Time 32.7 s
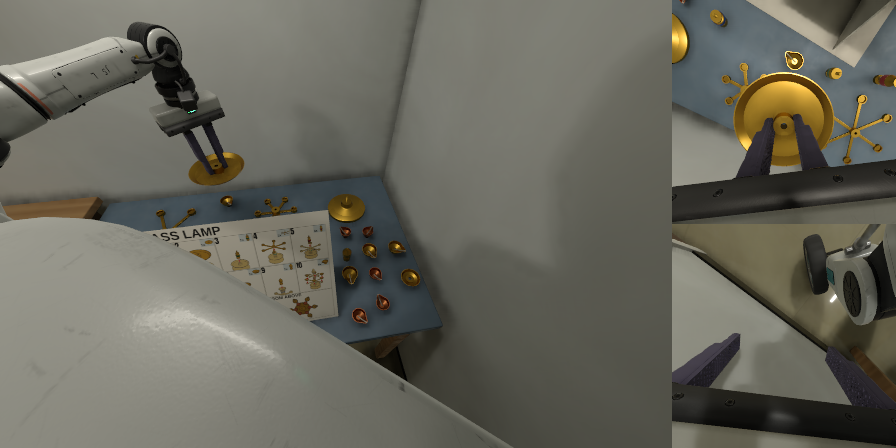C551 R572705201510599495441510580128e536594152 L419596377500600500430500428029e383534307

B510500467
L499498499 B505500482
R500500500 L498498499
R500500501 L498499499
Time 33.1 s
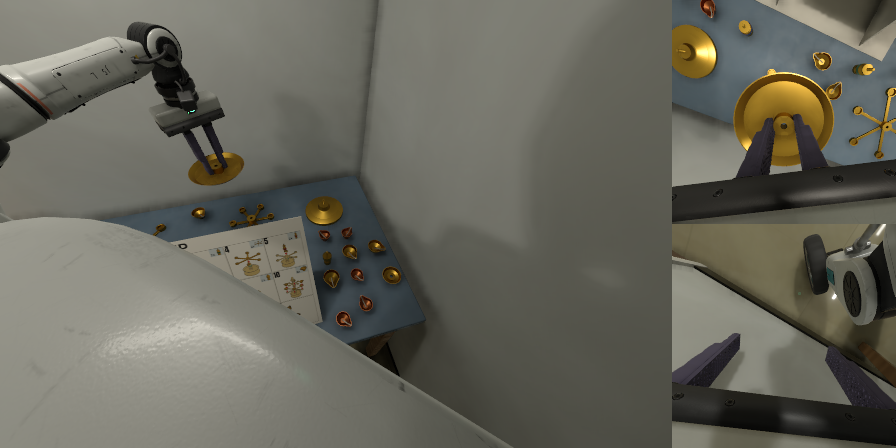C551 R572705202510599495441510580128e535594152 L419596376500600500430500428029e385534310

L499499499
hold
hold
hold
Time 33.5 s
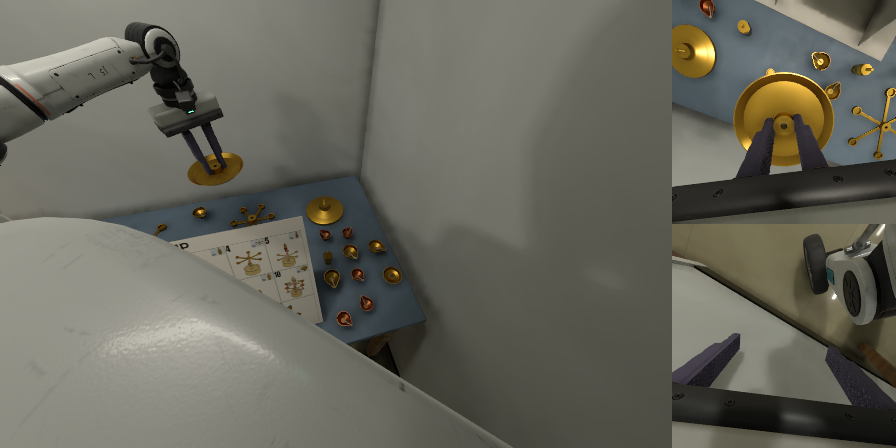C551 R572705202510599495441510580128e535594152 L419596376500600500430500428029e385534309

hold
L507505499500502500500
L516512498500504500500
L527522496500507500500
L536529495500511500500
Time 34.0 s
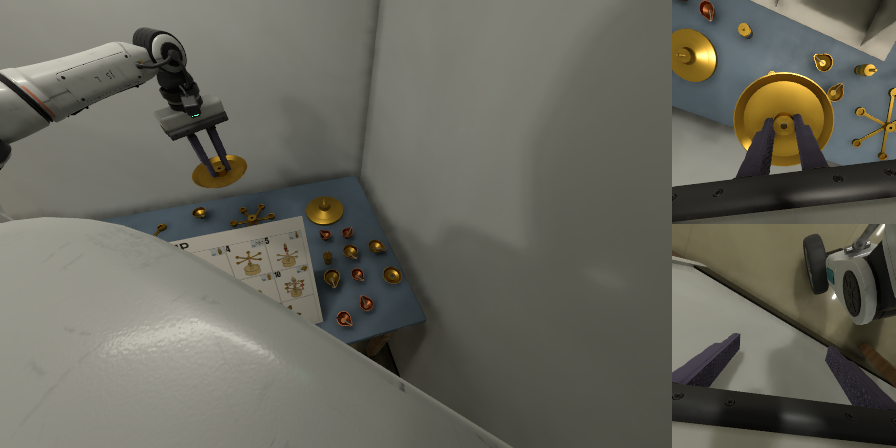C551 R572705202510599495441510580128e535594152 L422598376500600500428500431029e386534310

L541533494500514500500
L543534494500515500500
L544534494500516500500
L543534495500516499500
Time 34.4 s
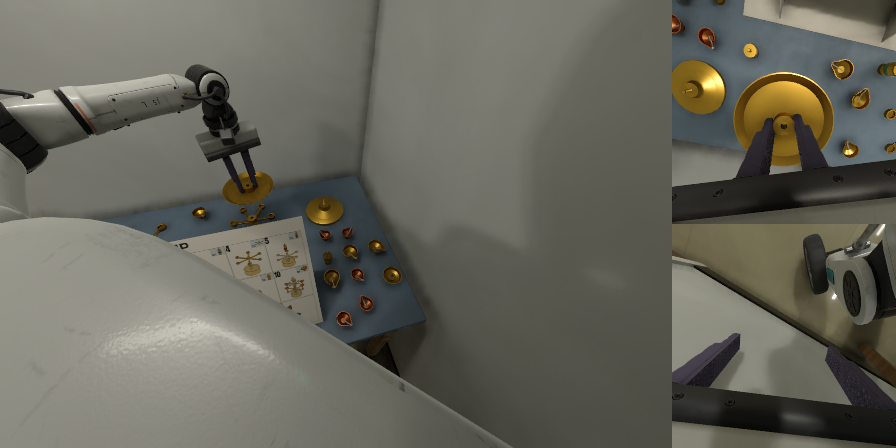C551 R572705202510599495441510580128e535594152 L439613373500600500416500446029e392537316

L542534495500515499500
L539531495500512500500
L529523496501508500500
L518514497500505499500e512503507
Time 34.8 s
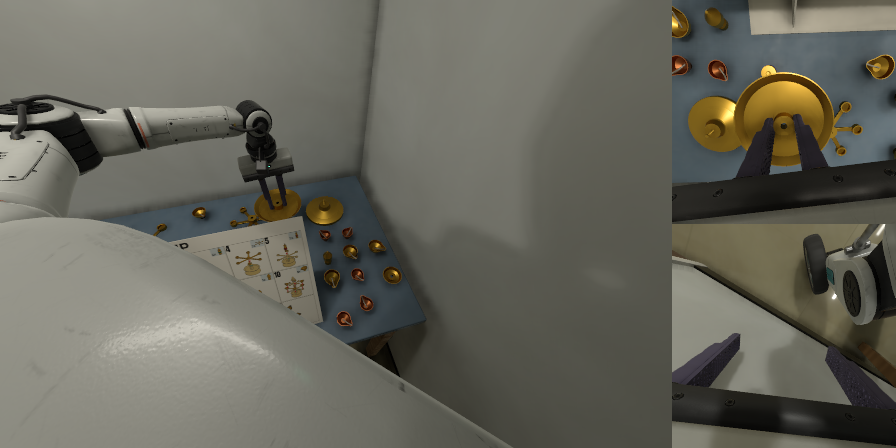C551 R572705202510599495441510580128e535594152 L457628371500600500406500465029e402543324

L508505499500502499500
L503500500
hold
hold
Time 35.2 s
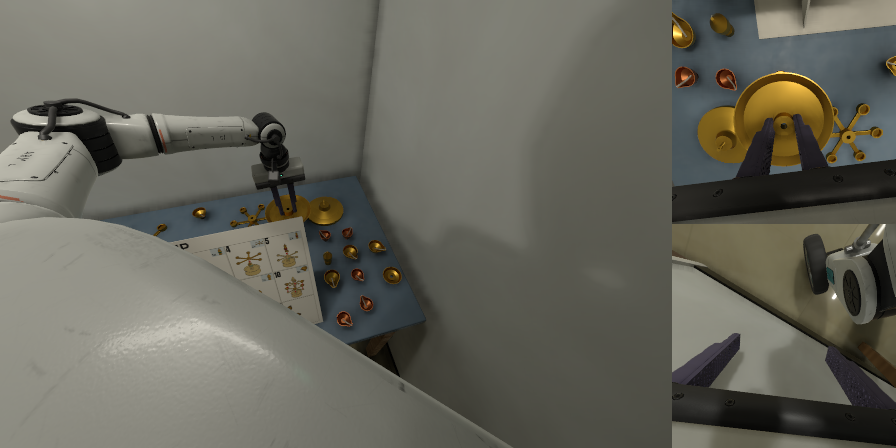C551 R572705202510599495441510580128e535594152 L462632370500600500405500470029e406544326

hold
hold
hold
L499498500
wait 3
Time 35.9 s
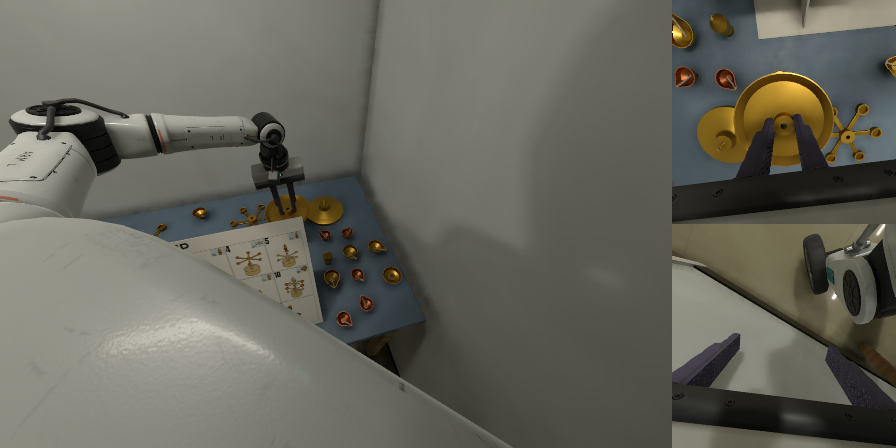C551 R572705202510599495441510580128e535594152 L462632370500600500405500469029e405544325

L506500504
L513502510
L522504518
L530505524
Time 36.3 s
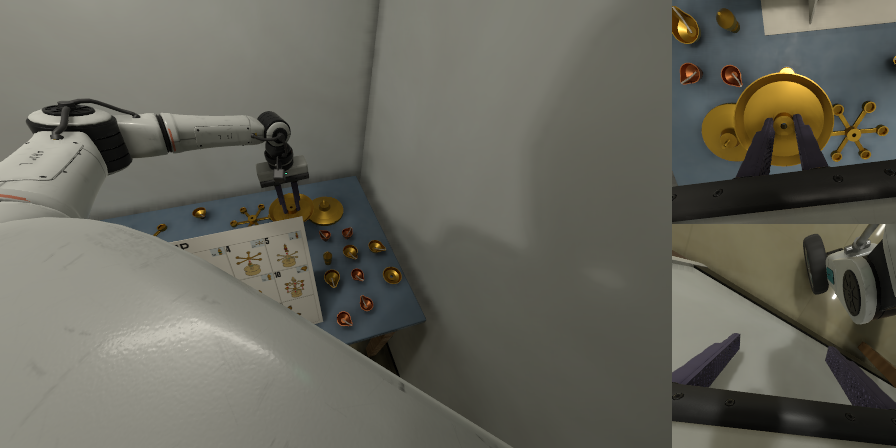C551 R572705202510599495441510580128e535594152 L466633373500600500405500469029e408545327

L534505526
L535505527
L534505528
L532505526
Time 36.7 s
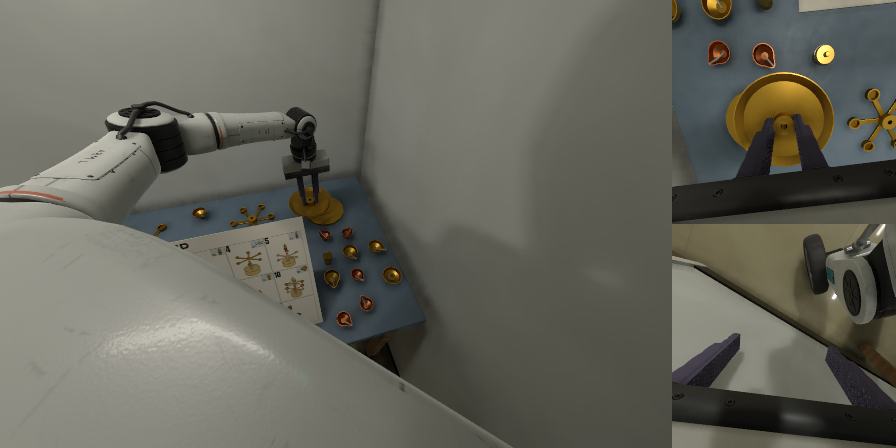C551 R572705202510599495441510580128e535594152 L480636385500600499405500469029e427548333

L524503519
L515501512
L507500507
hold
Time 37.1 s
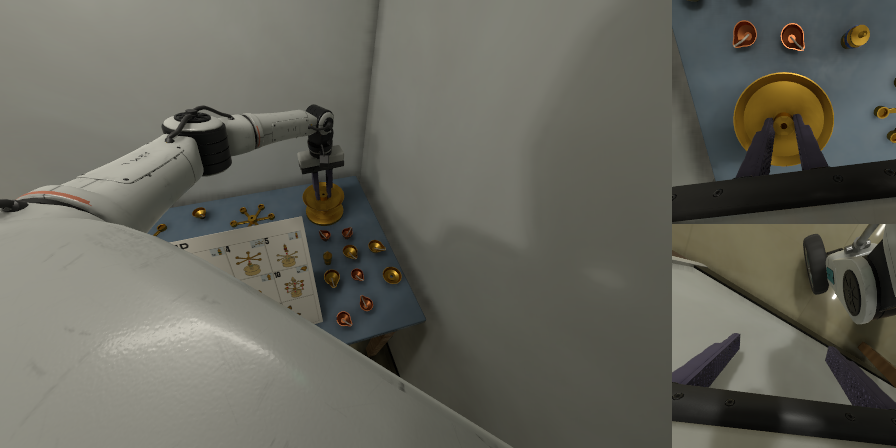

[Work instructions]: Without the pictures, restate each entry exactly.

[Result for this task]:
Time 32.7 s
C551 R572705201510599495441510580128e536594152 L419596377500600500430500428029e383534307

B510500467
L499498499 B505500482
R500500500 L498498499
R500500501 L498499499
Time 33.1 s
C551 R572705202510599495441510580128e535594152 L419596376500600500430500428029e385534310

L499499499
hold
hold
hold
Time 33.5 s
C551 R572705202510599495441510580128e535594152 L419596376500600500430500428029e385534309

hold
L507505499500502500500
L516512498500504500500
L527522496500507500500
L536529495500511500500
Time 34.0 s
C551 R572705202510599495441510580128e535594152 L422598376500600500428500431029e386534310

L541533494500514500500
L543534494500515500500
L544534494500516500500
L543534495500516499500
Time 34.4 s
C551 R572705202510599495441510580128e535594152 L439613373500600500416500446029e392537316

L542534495500515499500
L539531495500512500500
L529523496501508500500
L518514497500505499500e512503507
Time 34.8 s
C551 R572705202510599495441510580128e535594152 L457628371500600500406500465029e402543324

L508505499500502499500
L503500500
hold
hold
Time 35.2 s
C551 R572705202510599495441510580128e535594152 L462632370500600500405500470029e406544326

hold
hold
hold
L499498500
wait 3
Time 35.9 s
C551 R572705202510599495441510580128e535594152 L462632370500600500405500469029e405544325

L506500504
L513502510
L522504518
L530505524
Time 36.3 s
C551 R572705202510599495441510580128e535594152 L466633373500600500405500469029e408545327

L534505526
L535505527
L534505528
L532505526
Time 36.7 s
C551 R572705202510599495441510580128e535594152 L480636385500600499405500469029e427548333

L524503519
L515501512
L507500507
hold
Time 37.1 s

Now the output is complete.